La ricerca di un indicatore del benessere economico e delle prospettive di crescita di un Paese è da sempre il Sacro Graal degli studi economici. Il Prodotto Interno Lordo (PIL) ha fatto il suo tempo e, soprattutto, ha mostrato i limiti di una narrazione tutta basata sul valore monetario dei beni prodotti, incapace di catturare la complessità delle economie moderne. Nel turbolento scenario degli indici economici arriva ora la proposta del Politecnico di Torino: il GENEPY!
Con una pubblicazione sulla prestigiosa rivista Nature Communications, Carla Sciarra, Guido Chiarotti, Luca Ridolfi e Francesco Laio del Dipartimento di Ingegneria dell'Ambiente, del Territorio e delle Infrastrutture, propongono che il Generalized Economic Complexity Index (GENEPY) rappresenti oggi la migliore alternativa all’ormai obsoleto PIL. Attraverso le più recenti scoperte sugli algoritmi delle reti complesse, il GENEPY, come l’omonimo distillato tradizionale di erbe delle Alpi occidentali, distilla la complessità della rete del commercio internazionale restituendo un indice che permette di confrontare tra loro le prospettive di innovazione e crescita dei singoli Paesi.

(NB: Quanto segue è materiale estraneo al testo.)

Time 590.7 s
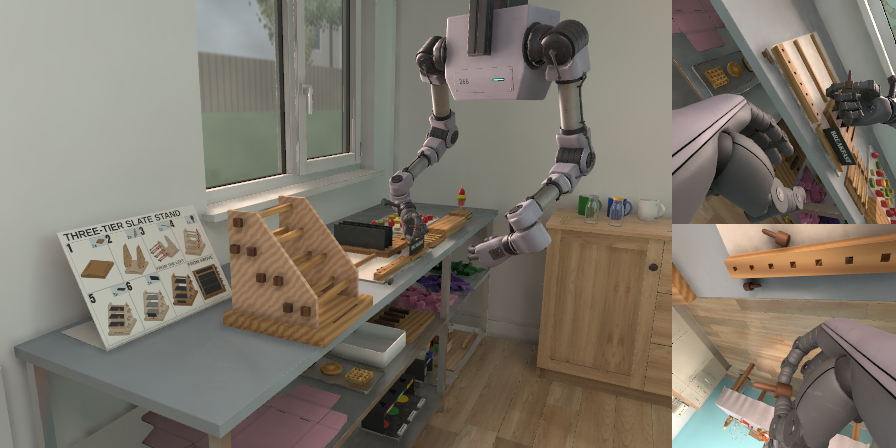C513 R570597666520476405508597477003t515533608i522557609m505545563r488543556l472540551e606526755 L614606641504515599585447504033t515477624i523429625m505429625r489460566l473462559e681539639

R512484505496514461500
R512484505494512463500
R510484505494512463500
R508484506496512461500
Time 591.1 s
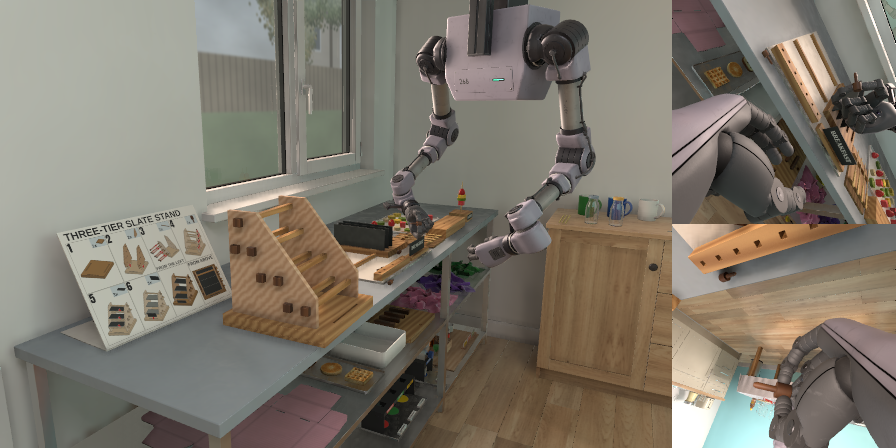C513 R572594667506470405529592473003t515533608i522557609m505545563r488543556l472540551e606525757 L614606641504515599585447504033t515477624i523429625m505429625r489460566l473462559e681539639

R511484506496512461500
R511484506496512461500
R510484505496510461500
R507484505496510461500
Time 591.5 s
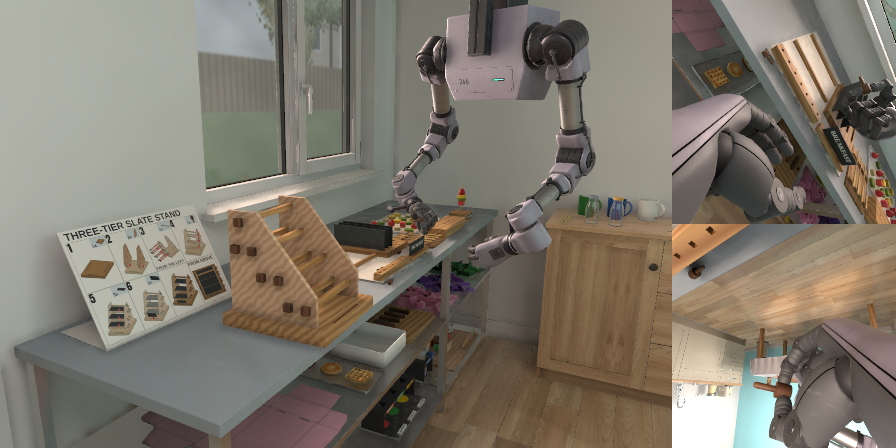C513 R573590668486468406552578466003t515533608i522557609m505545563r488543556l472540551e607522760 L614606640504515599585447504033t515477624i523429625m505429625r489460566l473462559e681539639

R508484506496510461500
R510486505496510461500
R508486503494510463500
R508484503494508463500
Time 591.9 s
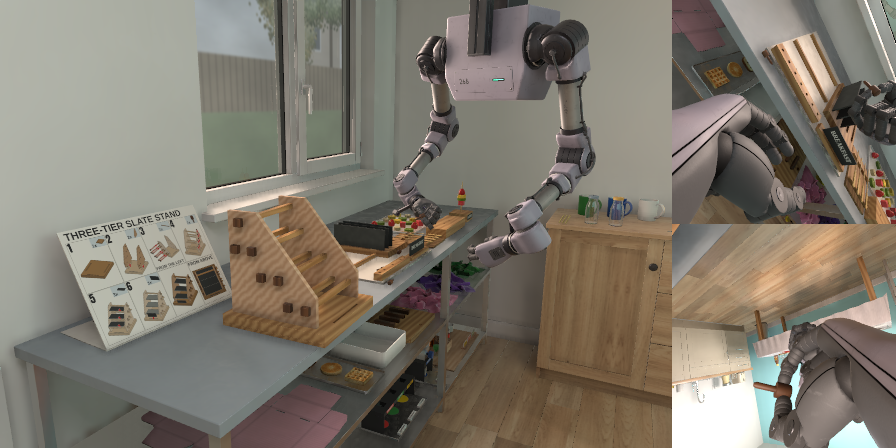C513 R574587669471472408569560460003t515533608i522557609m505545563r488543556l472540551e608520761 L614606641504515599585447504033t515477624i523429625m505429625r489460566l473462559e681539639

Secondo questa impostazione, i Paesi in grado di produrre beni più complessi sono anche quelli meglio attrezzati alla futura crescita economica. Il posizionamento dell’Italia in questa speciale classifica è di tutto rispetto, attestandosi in tredicesima posizione, alle spalle dei colossi Giappone, Korea, Germania, Svizzera e Stati Uniti (che occupano stabilmente le prime cinque posizioni), ma davanti alla Francia, alla Spagna e ai Paesi Bassi.
“Il quadro globale delineato dal nostro indice riguardo al legame tra crescita e innovazione”, commentano gli autori, “può certamente aiutare i paesi nelle loro decisioni di politica economica, specie ora che la crisi indotta dalla pandemia richiede scelte coraggiose e non convenzionali”.